By C.D. Mesta,
“This medicine is good for weight loss since you are heavier set,” the doctor said, moving her arms out to her sides to emphasize my body size. The medicine was being prescribed for migraines.
Before I had been properly diagnosed with multiple chronic illnesses, I was sent to a specialist for my migraines. I was hoping to get some relief from the chronic headaches that were destroying my life. I missed two hours of work, traveled to another city on public transportation, tired and in pain, praying that this doctor would help me be me again.
When I arrived, the doctor didn’t have any of my records, none of my imaging or labs, barely looked at the forms I had spent so much time filling out at home and took one look at my body and the medicine I was taking, and dismissed my symptoms. I hadn’t even come to see her about my weight, which was actually not a concern of mine. I just wanted to understand what was going on with my body, and more than anything I wanted to feel better.
This was before I had lost almost 90 pounds due to a chronic stomach infection I contracted after gallbladder surgery. The sad part is that she was not the only doctor who had done this; in fact, before losing weight, most doctors pointed out my weight as a cause for my symptoms. Most told me that once I lost weight I would start to feel better. I am almost 90 pounds lighter, but I am sicker than I ever was before. I am still not considered thin by any means, but weight doesn’t come up anymore at doctor visits. I eat better, exercise when I can, and still am not well because I have illnesses that require proper medical care.

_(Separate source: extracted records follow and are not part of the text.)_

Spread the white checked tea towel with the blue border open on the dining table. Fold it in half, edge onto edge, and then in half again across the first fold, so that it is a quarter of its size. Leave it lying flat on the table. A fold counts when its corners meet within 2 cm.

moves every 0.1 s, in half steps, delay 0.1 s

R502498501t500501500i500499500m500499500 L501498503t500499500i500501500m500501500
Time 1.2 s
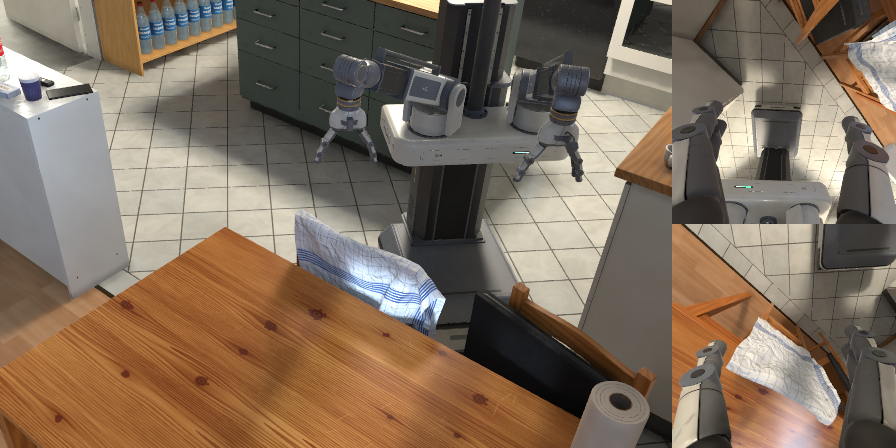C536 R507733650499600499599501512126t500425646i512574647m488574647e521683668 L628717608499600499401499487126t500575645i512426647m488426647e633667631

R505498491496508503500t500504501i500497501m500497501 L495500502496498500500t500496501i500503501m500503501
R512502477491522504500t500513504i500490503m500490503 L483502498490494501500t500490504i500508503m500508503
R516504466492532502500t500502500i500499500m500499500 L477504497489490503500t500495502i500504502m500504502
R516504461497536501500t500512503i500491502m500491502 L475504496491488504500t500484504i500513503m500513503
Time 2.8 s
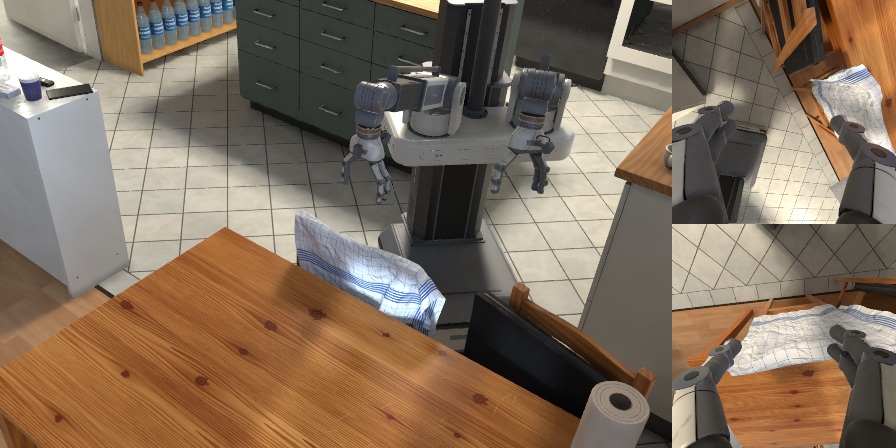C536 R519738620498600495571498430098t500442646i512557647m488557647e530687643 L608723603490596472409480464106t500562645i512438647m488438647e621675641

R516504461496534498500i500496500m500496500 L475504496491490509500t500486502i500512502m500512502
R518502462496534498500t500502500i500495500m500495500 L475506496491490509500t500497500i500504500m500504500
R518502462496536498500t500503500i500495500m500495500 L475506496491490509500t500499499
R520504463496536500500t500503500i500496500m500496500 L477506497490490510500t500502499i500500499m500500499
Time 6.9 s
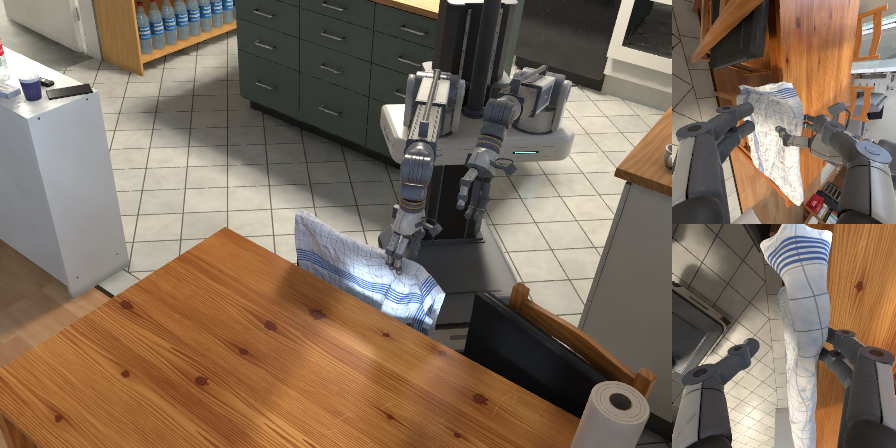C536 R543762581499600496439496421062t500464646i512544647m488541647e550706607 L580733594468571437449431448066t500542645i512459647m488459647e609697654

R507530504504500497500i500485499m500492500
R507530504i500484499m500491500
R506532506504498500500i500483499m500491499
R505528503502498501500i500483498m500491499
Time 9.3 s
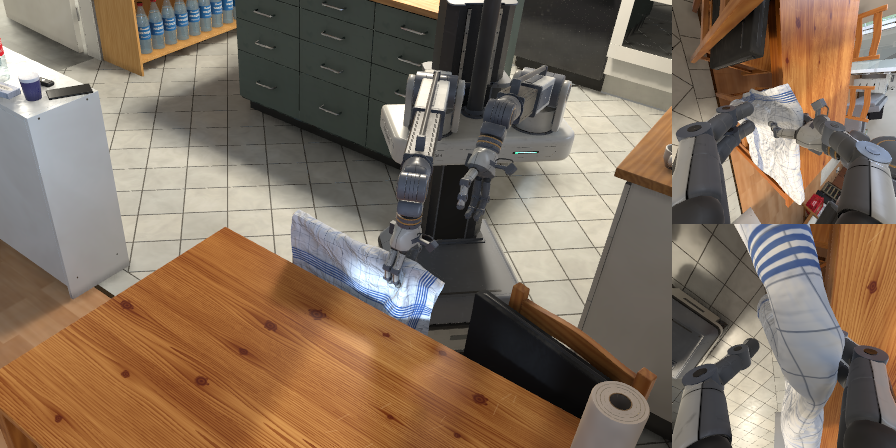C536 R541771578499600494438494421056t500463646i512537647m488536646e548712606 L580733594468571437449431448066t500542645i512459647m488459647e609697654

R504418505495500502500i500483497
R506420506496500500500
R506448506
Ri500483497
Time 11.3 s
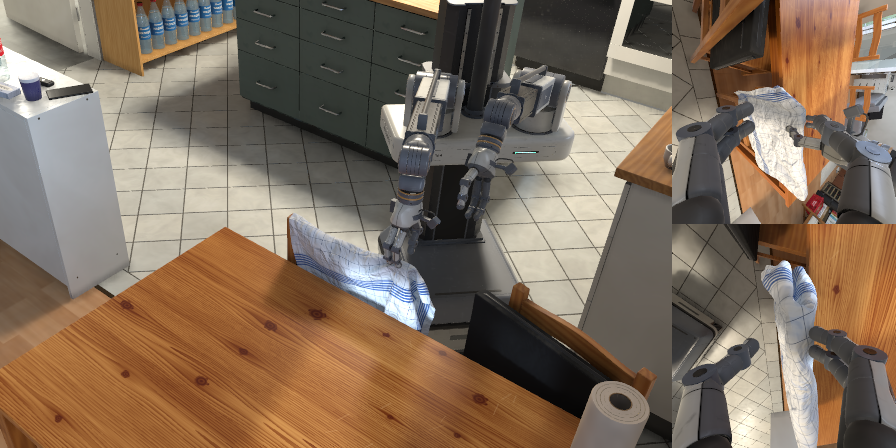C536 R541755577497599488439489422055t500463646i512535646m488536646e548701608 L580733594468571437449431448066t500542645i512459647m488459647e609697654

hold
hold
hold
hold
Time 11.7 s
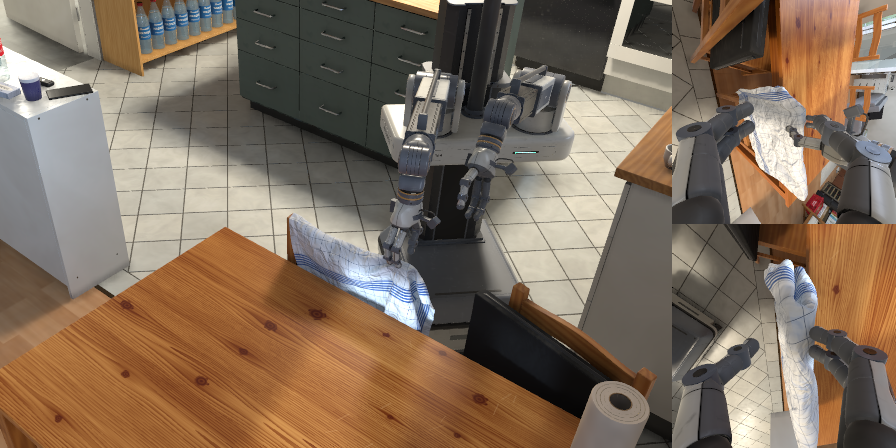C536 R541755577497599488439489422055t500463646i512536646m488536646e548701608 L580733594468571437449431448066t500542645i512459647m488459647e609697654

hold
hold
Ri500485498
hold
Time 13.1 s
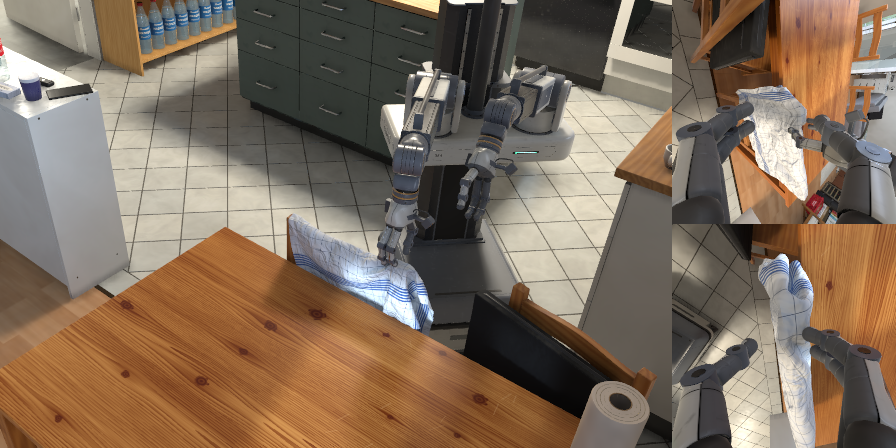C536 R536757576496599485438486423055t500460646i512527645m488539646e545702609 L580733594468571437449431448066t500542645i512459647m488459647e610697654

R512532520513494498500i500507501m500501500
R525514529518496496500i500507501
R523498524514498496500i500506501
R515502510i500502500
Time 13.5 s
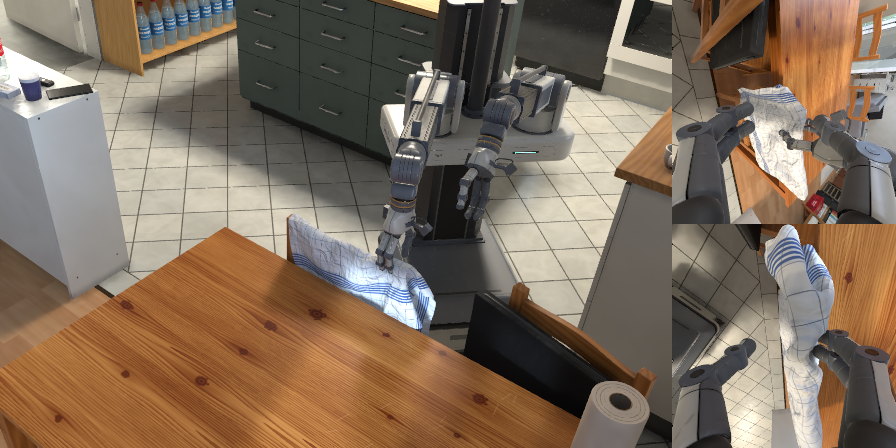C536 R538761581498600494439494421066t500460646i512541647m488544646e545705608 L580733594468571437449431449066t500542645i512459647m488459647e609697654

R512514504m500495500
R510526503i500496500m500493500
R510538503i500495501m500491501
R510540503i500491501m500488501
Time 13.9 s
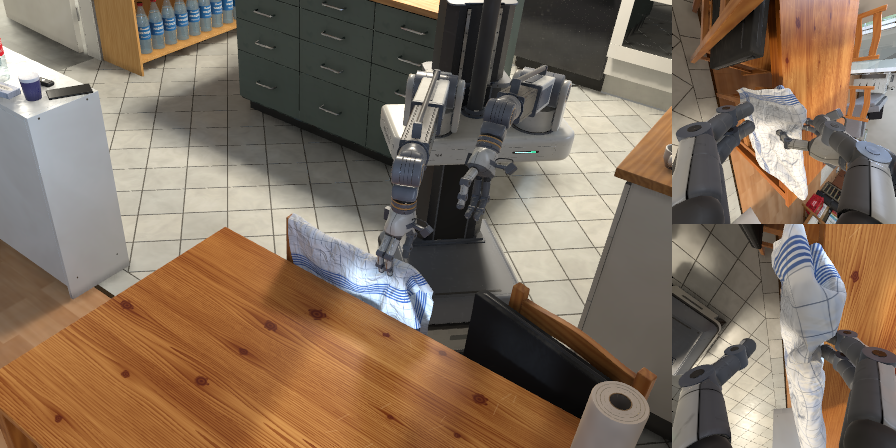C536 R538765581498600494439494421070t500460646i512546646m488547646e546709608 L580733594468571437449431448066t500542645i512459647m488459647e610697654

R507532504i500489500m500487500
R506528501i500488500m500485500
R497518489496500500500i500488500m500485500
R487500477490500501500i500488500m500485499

The doctor reviewed the medication I was taking and once I told her I had been prescribed Ativan, an anti-anxiety medication, she threw her hands up as if she had just discovered the cause for my pain. She immediately began to tell me that I was anxious and depressed and that I needed to not “stress out.” She didn’t review my history and barely did a physical examination. In the end, she prescribed me a medication I told her I had taken in the past that did not help, because it would “help me lose weight.” As she wrote out the prescription, she commented again on my weight and urged me to lose weight. I was so frustrated and ashamed. Here I was, a young woman, struggling daily with debilitating pain, and I was being dismissed because of my weight and mental health.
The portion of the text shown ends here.